Peer-Predictive Self-Training for Language Model Reasoning
Summary
Peer-Predictive Self-Training (PST) is a novel, label-free fine-tuning framework enabling language models to improve collaboratively without external supervision. Multiple models generate responses sequentially, with the final aggregated answer serving as a more reliable internal training signal. PST quantifies the informativeness of each intermediate response about the aggregate using pointwise mutual information (PMI), scaling self-training updates accordingly: responses aligned with the aggregate receive smaller updates, while misaligned ones receive larger updates. Evaluated on mathematical reasoning benchmarks like SimulEq, Math500, and MultiArith, PST improved exact-match accuracy by 2.2–4.3 percentage points across Gemma-2-2B, LLaMA-3.2-1B, and Qwen-2.5-1.5B. It also reduced the average generator–verifier gap (GV-Gap) by 26–40%, demonstrating effective self-supervised training through cross-model interactions.
Key takeaway
For research scientists developing self-improving language models, PST offers a robust, unsupervised fine-tuning approach. By leveraging cross-model aggregation and PMI-weighted updates, you can enhance reasoning capabilities and reduce generator–verifier gaps without relying on expensive labeled data or explicit reward models. Consider integrating PST into your training pipelines, especially for tasks where ground truth is scarce, to achieve consistent performance gains across diverse model architectures.
Key insights
Aggregating peer predictions and weighting self-training by mutual information enables unsupervised language model improvement.
Principles
- Reliability emerges from aggregation ("wisdom of crowds").

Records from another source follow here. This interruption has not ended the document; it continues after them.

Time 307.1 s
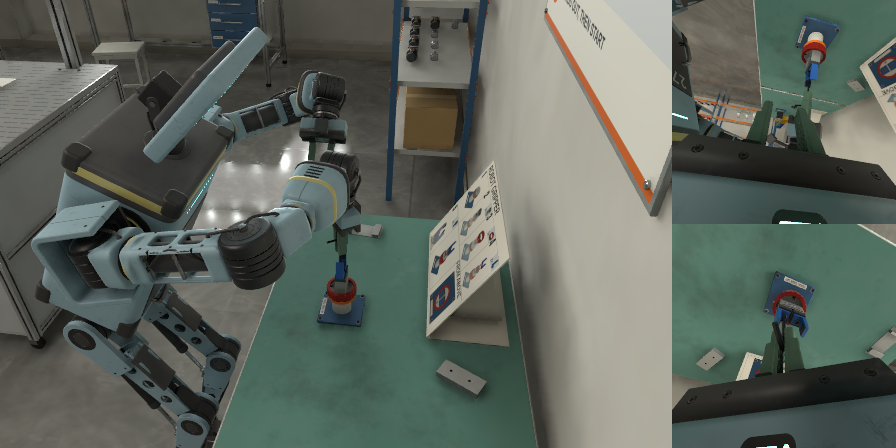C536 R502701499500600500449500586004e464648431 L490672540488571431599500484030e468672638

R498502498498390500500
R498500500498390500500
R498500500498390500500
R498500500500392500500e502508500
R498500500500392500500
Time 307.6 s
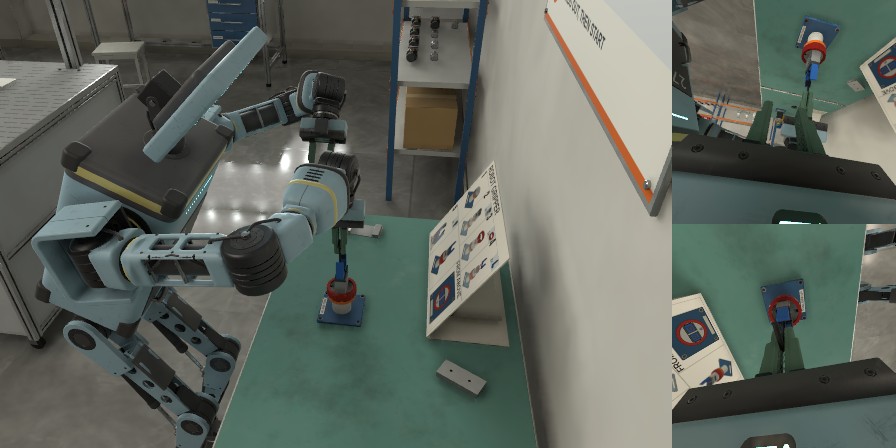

- Verification-generation asymmetry makes reasoning amenable to self-training.
- Cross-model interactions provide stronger supervision than single-model self-training.
Method
PST involves sequential generation by multiple models, using the final aggregated response as a reference. Pointwise mutual information (PMI) between intermediate and final responses scales cross-entropy loss updates.
In practice
- Apply PST to fine-tune LLMs on reasoning tasks without labeled data.
- Utilize heterogeneous model populations for enhanced verification signals.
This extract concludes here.